One of the most (if not the  most) "you"  aspects of the conversation comes up next quite unexpectedly. I mention to you these Conversations For Transformation are being translated into Farsi, the language of Iran, and will be presented in Iran on a website. You tell me you know the name of the man who'll be the translator. Then, as normal as anything, you say you've forgotten  his name but will remember it. So I, not interfering, leave you be so you can remember it. Later in the same conversation, you suddenly say "It's coming.". At first I'm unsure to what you're referring. You say it like an interruption of what I'm saying at the time. Momentarily, I'm unbalanced by it. Then, astonished I realize you're describing, out loud, what you see  as the man's name you're recalling, comes back to you. I'm amazed. You're not engaged  in the act of recall. You're observing  the process  of recall. When you announce "It's coming", you're referring to the man's name you're watching as it rises up from your hidden memory like a scuba  diver's bubbles inexorably rise up from the ocean depths until they break the surface.

For you, there's no struggle to remember. You just watch. And eventually you speak the man's name. Total recall. It seems a trivial incident. It's just you recalling something you forgot. Yet to hear you speak your non-interfering observation of this simple everyday process enlightens  my life as I consider where  you have to be, or (better) who  you have to be, to be the observer  of, rather than the interferer  in, this simple, ordinary, well known process of life. It's so trivial. It's so absolutely simplistically basic. And yet it's completely and utterly profound. The tectonic plates shift again in a kind of aftershock. You rock  my life.
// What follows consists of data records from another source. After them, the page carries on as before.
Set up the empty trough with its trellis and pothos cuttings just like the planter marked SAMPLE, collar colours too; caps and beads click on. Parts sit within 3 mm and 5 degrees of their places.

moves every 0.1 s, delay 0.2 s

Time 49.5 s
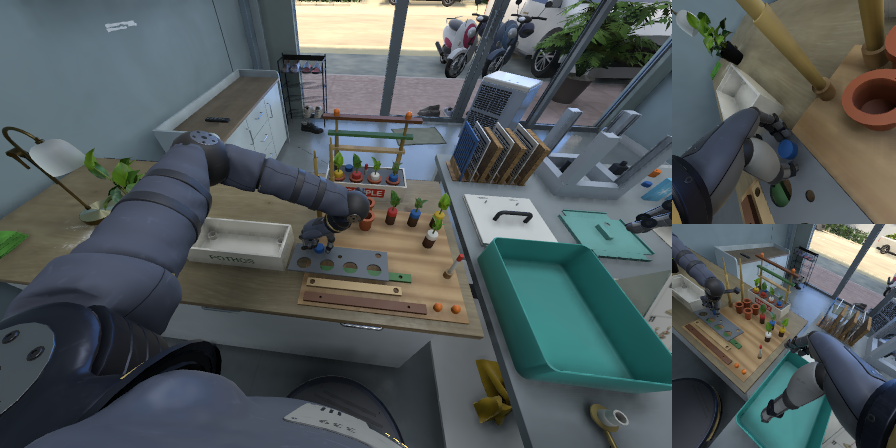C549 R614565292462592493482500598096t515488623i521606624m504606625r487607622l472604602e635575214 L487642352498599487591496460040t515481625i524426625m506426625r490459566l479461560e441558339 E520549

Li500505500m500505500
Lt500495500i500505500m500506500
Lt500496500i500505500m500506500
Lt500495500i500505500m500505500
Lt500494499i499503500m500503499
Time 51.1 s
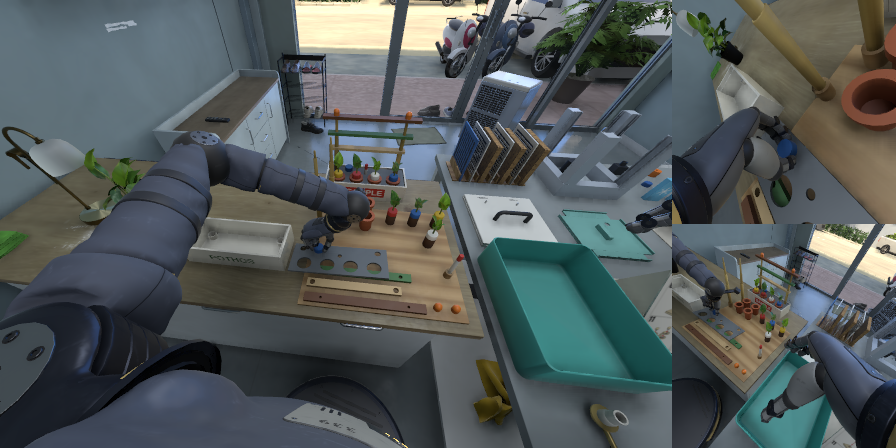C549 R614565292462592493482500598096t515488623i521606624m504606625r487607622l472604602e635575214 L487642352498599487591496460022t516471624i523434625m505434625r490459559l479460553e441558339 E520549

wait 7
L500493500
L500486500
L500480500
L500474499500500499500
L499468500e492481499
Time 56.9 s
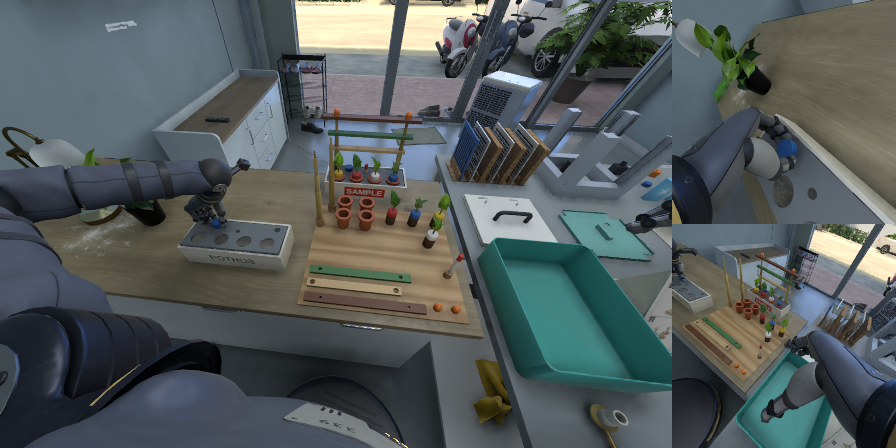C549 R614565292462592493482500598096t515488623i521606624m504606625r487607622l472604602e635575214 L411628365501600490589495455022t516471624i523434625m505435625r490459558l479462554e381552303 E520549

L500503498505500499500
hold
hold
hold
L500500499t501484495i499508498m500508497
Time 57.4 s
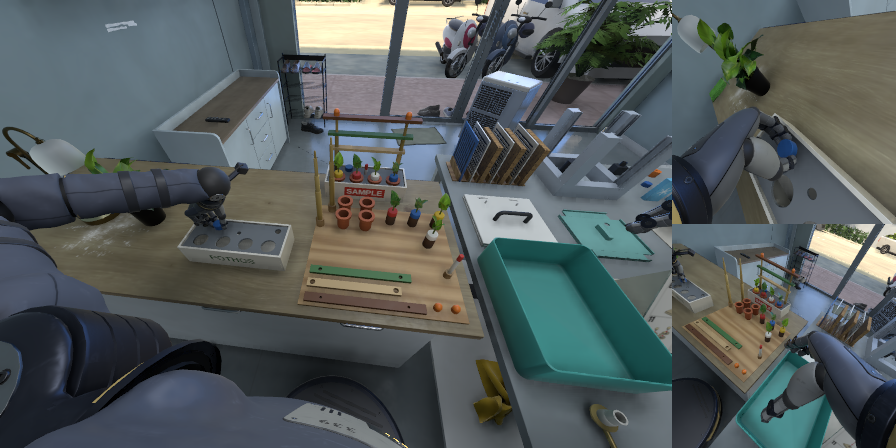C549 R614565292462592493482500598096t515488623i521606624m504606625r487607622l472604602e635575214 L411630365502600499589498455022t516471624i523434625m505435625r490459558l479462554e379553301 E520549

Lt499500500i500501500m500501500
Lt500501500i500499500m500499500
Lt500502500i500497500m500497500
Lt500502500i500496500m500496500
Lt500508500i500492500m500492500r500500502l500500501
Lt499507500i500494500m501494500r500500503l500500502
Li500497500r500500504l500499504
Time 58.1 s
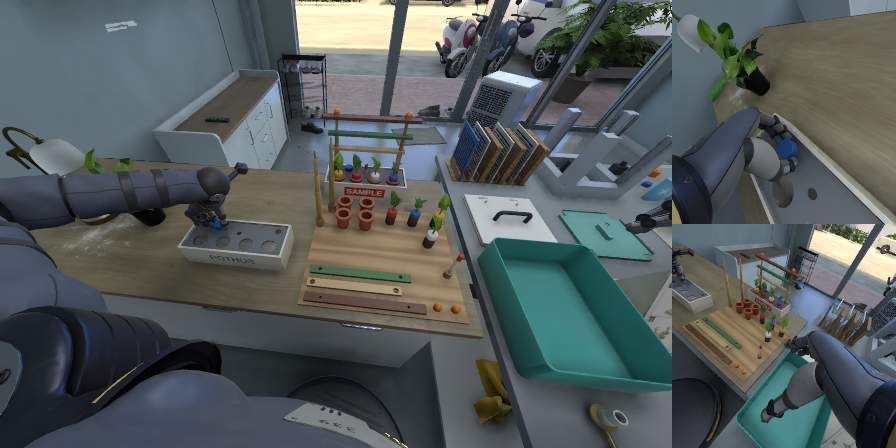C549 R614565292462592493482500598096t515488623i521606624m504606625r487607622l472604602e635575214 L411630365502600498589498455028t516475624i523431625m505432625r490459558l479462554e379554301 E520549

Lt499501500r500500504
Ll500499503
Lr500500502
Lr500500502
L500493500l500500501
You're generous without adding. You're healing without taking away. It's OK the way it is for you, and if it's not OK the way it is for me, then when I'm around you, it's OK the way it is for me again in a way that even after I'm no longer around you, it's OK the way it is for me. When it's OK the way it is for me, my life is whole, complete, fulfilled, satisfying, and given by a future worth living into. Coming on the heels of this is the somewhat odd sensation of chagrin as I realize it's always  OK the way it is for me. Somehow when I'm with you, I stop lying about it.

My time with you is drawing to an end. I ask what you'll be doing next. You say your focus is now on academia, which leads to a tied in  conversation of how your work may be disseminated in the future (we say this inside of a context of anything is possible). You speculate it may be delivered through an enhanced internet presence, taking a cue from the transformative figure  currently entering the world stage. Who knows? It's all open. It's all up for grabs. Anything is possible.

When you say "Goodbye", your words and your intonation push into  me. You'd think a "Goodbye" would push away. Yours doesn't. Your "Goodbye" pushes into. This is interesting ...   For the first time, I make a connection between your "Hello" and your "Goodbye". It's this:

When you say "Hello" and you shake my hand, your handshake pushes back  at me. It pushes into  me. Both your "Hello" and  your "Goodbye" push into  me. How interesting ...   How very  interesting ...   I never noticed this before.

I'm left with nothing special, just a conversation, yet an enormous sense of privilege, and a fundamental reason to be. My eyes are moist, brimming with tears. But around you that's nothing new.



Afterword


You have to find your own way to him. It's like a kind of obstacle course he's set up. You have to be very, very intent to make it through. I can support your intention to make it through, and I do. But I can't tell you how.

You could say that's exclusive. But that's not my intention. I also happen to consider his availability to be via the new language now in play, to be via the breakthrough in human unity in the media and in the popular conversation today, to be via the transformation of tired, old, unworkable attitudes and ways of life, to be via the fuel to drive the transformative figure now entering the world stage, and always to be via new possibilities for the future so life works for everyone with no one and nothing left out.

That's who he is. And he's clearly everywhere.